In fact, looking into his face, which had changed again to a look I’d seen a glimpse of before, right before he slammed me against the wall at The Feast and kissed me with savage possession, that he took it as something far, far more.

I took a step back.

Lucien’s arm twitched. It was a simple movement for him, barely there, but I staggered forward, crashing against his hard body. His hand dropped mine, his other hand dropped the bags and both arms came around me in a crush. He kissed me with a savage possession that was highly inappropriate on a Sunday afternoon in a street filled with boutiques.

It also curled my toes, sent fire straight between my legs and had me melting into him.

“Yeesh, get a room,” someone who seemed far, far away said.

“Randy, shush!” someone else who seemed far, far away shushed the first someone. “They’re probably on their honeymoon or something.”

Lucien’s mouth disconnected from mine and I found I was on tiptoes. I had one arm wrapped around his neck, my other hand was fisted in his hair and I was plastered against him from chest to knees.

My foggy mind snapped to and I tried to shut down my systems, my response, the way I liked it far more than was healthy when he kissed me.

Especially when he kissed me like that.

My hand left his hair and went to his shoulder but he kept me close, his eyes hooded but examining my face.

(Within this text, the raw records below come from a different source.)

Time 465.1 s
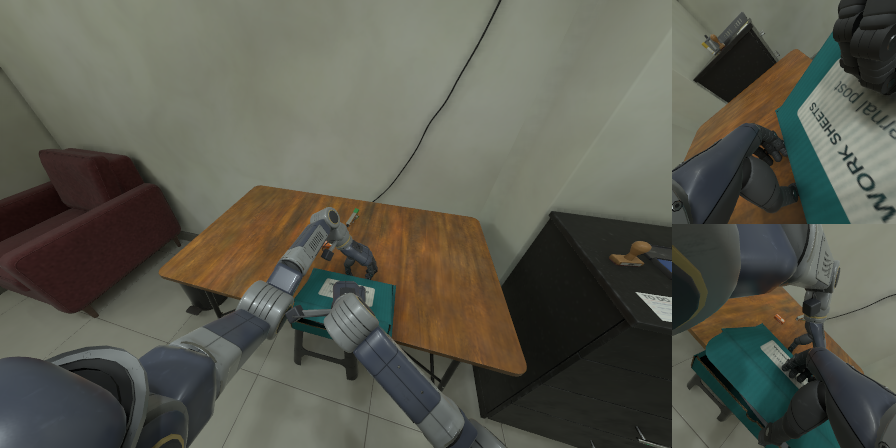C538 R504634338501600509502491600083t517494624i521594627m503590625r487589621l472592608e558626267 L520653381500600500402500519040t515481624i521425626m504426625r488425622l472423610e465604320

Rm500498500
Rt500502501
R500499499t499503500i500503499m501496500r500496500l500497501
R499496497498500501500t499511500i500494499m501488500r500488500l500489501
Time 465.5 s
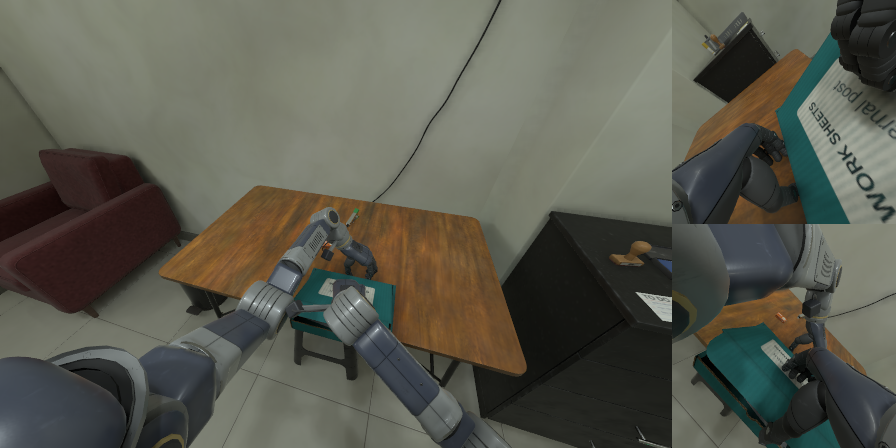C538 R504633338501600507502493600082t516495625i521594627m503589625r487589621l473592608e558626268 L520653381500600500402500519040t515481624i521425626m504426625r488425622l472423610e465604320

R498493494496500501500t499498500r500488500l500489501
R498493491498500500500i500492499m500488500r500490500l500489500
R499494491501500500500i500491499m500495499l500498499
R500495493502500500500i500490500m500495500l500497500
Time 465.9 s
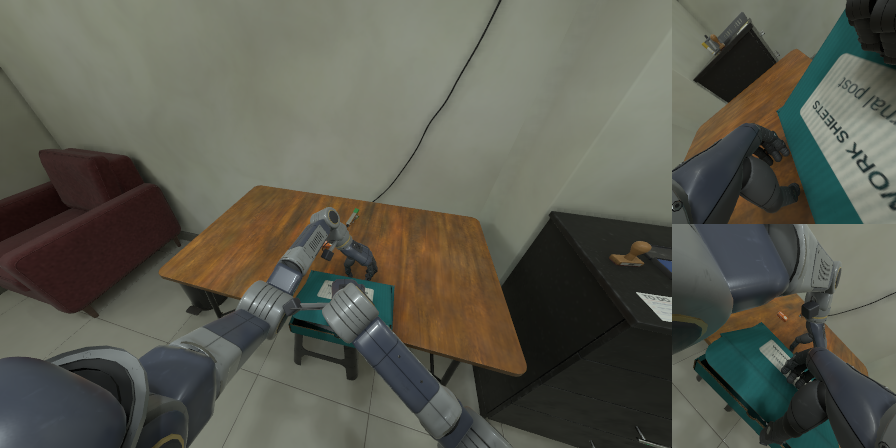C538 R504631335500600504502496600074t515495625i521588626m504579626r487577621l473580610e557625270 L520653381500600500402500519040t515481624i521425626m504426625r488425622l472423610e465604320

Then he said something that freaked me out.

“I want to believe this is you,” his voice was low, soft, quiet, “but this isn’t you.”

He was wrong and he was right.

It wasn’t me. It was the new, improved me.

Or at least the new, improved, perfect concubine me before I could go back to the old, faulty, real me when he released me.

“You don’t think I can apologize?” I asked, giving his shoulder a testing push.

He didn’t move a centimeter.

I stopped pushing.

“No,” his voice was still low, “that was you. The kiss was you. The rest of it is not.”

“What rest of it?”

He changed subjects. “We should talk about last night.”

I felt my body begin to stiffen but I fought it and stayed relaxed.

“If you like.”

His mouth grew tight as his gaze grew sharp.

“Not. Fucking. You,” he declared, now angry and I held my breath for what was next.

I couldn’t fight with him. The new, improved Leah wouldn’t do that, certainly not on a boutique street.

No. Not ever. I could never fight with him.

I was channeling Perfect Cousin Myrna when he let me go but grabbed my hand, snatched up the bags, switched our direction and headed back to the valet parking.

We walked in silence.

I decided to test his mood. “Do you mind if we get a latte for the road?”

He stopped and looked at me. “What would you say if I did mind?”

Old Leah would tell him it would only take ten flipping minutes or at least she’d glare at him and pout all the way home.